Midnight in Death (In Death #7.5)(2)



She opened her mouth, closed it again. Tricky ground, she acknowledged. “Commander, my name’s on the list.”

“Exactly. One more reason for you to take a pass here.”

Part of her wanted to—the part that wanted, badly, to put it all aside for the day, to go home and have the kind of normal Christmas she’d never experienced. But she thought of Wainger, stripped of all life and all dignity.

“I tracked David Palmer, and I broke him. He was my collar, and no one knows the inside of his mind the way I do.”

“Palmer?” Whitney’s wide brow furrowed. “Palmer’s in prison.”

“Not anymore. He escaped on the nineteenth. And he’s back, Commander. You could say I recognized his signature. The names on the list,” she continued, pressing her point. “They’re all connected to him. Wainger was the judge during his trial. Stephanie Ring was APA. Cicely Towers prosecuted the case, but she’s dead. Ring assisted. Carl Neissan was his court-appointed attorney when Palmer refused to hire his own counsel, Justine Polinksy served as jury foreman. Dr. Mira tested him and testified against him at trial. I brought him in.”

“The names on the list need to be notified.”

“Already done, sir, and bodyguards assigned. I can pull the data from the files into my home unit to refresh my memory, but it’s fairly fresh as it is. You don’t forget someone like David Palmer. Another primary will have to start at the beginning, taking time that we don’t have. I know this man, how he works, how he thinks. What he wants.”

“What he wants, Lieutenant?”

“What he always wanted. Acknowledgment for his genius.”

“It’s your case, Dallas,” Whitney said after a long silence. “Close it.”

“Yes, sir.”

She broke transmission as she drove through the gates of the staggering estate that Roarke had made his home.

Ice from the previous night’s storm glinted like silver silk on naked branches. Ornamental shrubs and evergreens glistened with it. Beyond them, the house rose and spread, an elegant fortress, a testament to an earlier century with its beautiful stone, its acres of glass.

In the gloomy half-light of morning, gorgeously decorated trees shimmered in several windows. Roarke, she thought with a little smile, had gotten heavily into the Christmas spirit.

Neither of them had had much in the way of pretty holiday trees with gaily wrapped gifts stacked under them in their lives. Their childhoods had been miseries, and they had compensated for it in different ways. His had been to acquire, to become one of the richest and most powerful men in the world. By whatever means available. Hers had been to take control, to become part of the system that had failed her when she was a child.

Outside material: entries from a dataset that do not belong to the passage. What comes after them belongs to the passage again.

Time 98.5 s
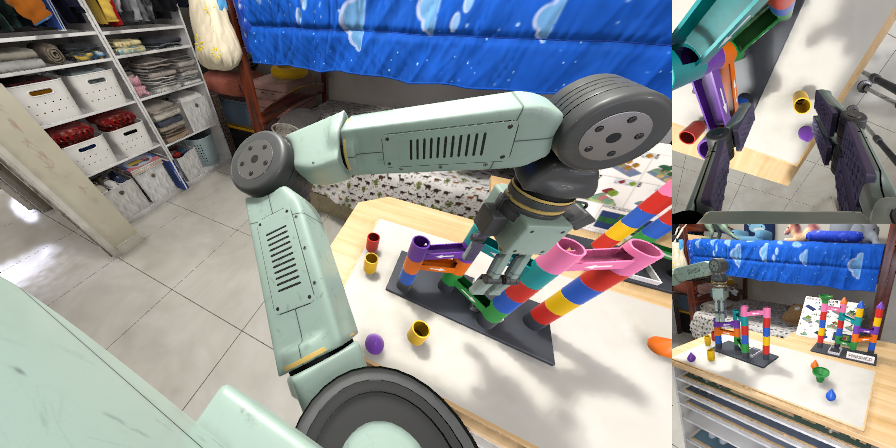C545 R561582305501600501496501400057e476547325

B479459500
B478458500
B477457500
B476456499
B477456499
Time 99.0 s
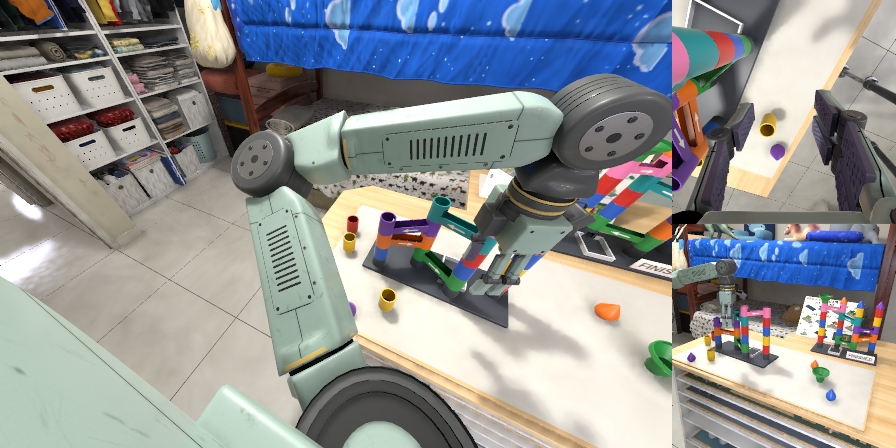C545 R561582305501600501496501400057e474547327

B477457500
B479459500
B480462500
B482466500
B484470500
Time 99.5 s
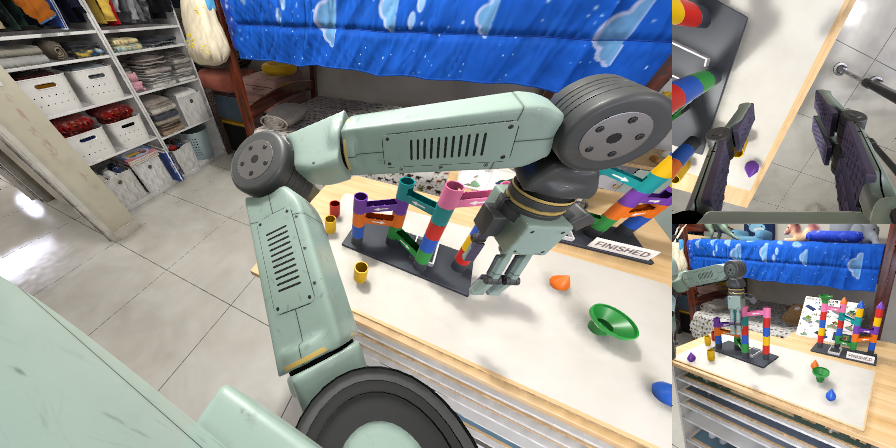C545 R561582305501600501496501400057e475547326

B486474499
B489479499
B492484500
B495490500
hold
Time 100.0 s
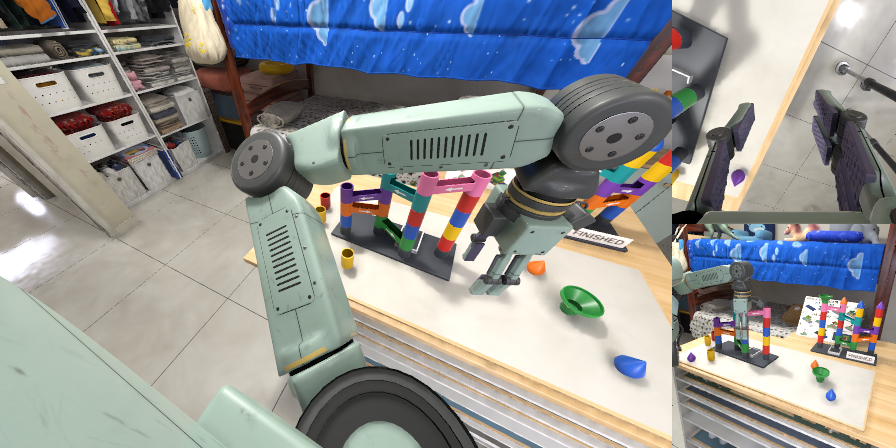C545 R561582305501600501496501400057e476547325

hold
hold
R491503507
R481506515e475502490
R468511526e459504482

Hers was law. His was—or had been—circumventing law.

Now, not quite a year since another murder had put them on the same ground, they were a unit. She wondered if she would ever understand how they’d managed it.

She left her car out front, walked up the steps and through the door into the kind of wealth that fantasies were made of. Old polished wood, sparkling crystal, ancient rugs lovingly preserved, art that museums would have wept for.

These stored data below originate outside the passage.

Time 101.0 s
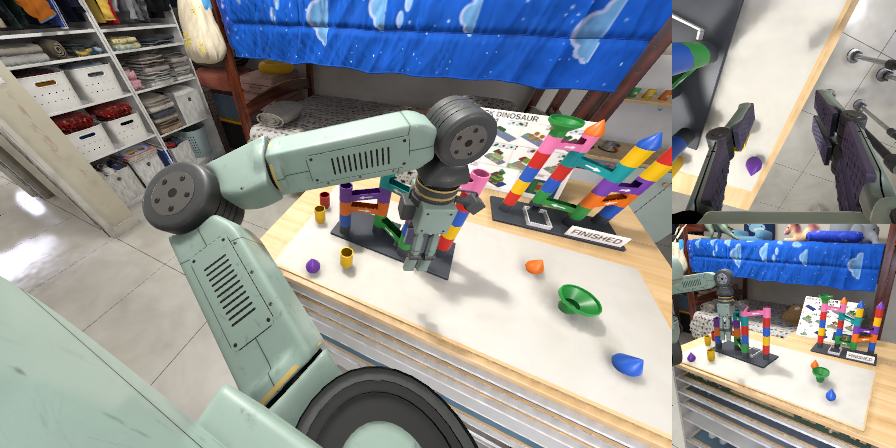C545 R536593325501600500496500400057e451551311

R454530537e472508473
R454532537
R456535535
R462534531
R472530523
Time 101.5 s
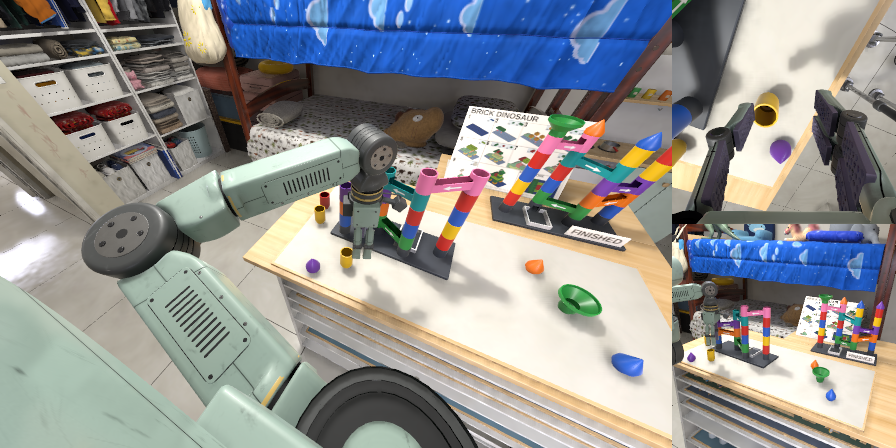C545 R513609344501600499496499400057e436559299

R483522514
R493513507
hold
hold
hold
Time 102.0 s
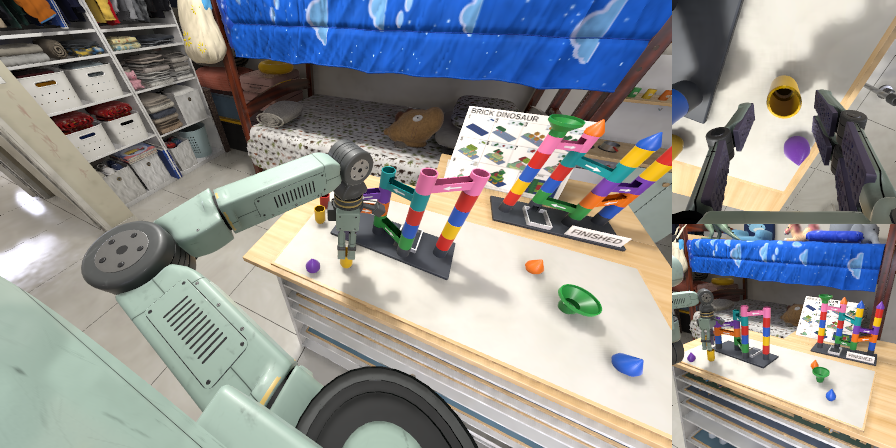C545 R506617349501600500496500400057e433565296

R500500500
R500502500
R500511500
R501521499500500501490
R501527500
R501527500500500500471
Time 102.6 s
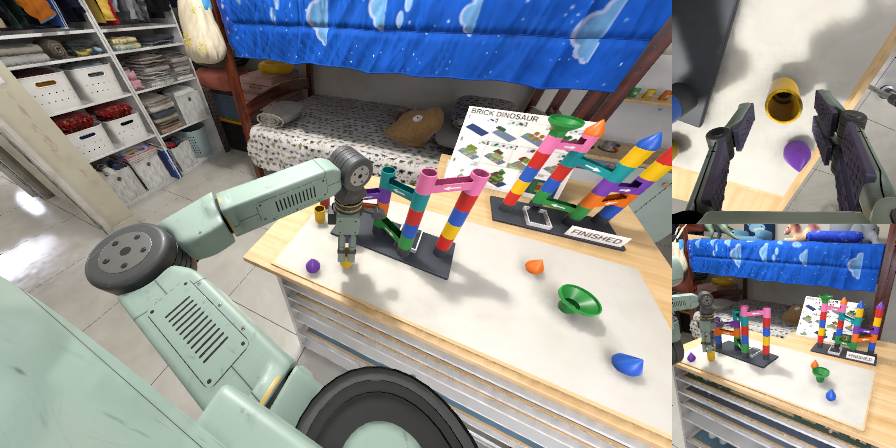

She shrugged off her jacket, started to toss it over the newel post. Then, gritting her teeth, she backtracked and hung it up. She and Summerset, Roarke’s aide-de-camp, had declared a tacit truce in their sniping war. There would be no potshots on Christmas, she decided.

She could stand it if he could.

Only marginally pleased that he didn’t slither into the foyer and hiss at her as he normally did, Eve headed into the main parlor.

Roarke was there, sitting by the fire, reading the first-edition copy of Yeats that she’d given him. It had been the only gift she’d been able to come up with for the man who not only had everything but owned most of the plants where it was manufactured.

He glanced up, smiled at her. Her stomach fluttered, as it so often did. Just a look, just a smile, and her system went jittery. He looked so… perfect, she thought. He was dressed casually for the day, in black, his long, lean body relaxing in a chair probably made two hundred years before.

He had the face of a god with slightly wicked intentions, eyes of blazing Irish blue and a mouth created to destroy a woman’s control. Power sat attractively on him, as sleek and sexy, Eve thought, as the rich fall of black hair that skimmed nearly to his shoulders.

He closed the book, set it aside, then held out a hand to her.

“I’m sorry I had to leave.” She crossed to him, linked her fingers with his. “I’m sorrier that I’m going to have to go up and work, at least for a few hours.”

“Got a minute first?”

“Yeah, maybe. Just.” And she let him pull her down into his lap. Let herself close her eyes and simply wallow there, in the scent and the feel of him. “Not exactly the kind of day you’d planned.”

“That’s what I get for marrying a cop.” Ireland sang quietly in his voice, the lilt of a sexy poet. “For loving one,” he added, and tipped her face up to kiss her.

“It’s a pretty lousy deal right now.”

“Not from where I’m sitting.” He combed his fingers through her short brown hair. “You’re what I want, Eve, the woman who leaves her home to stand over the dead. And the one who knew what a copy of Yeats would mean to me.”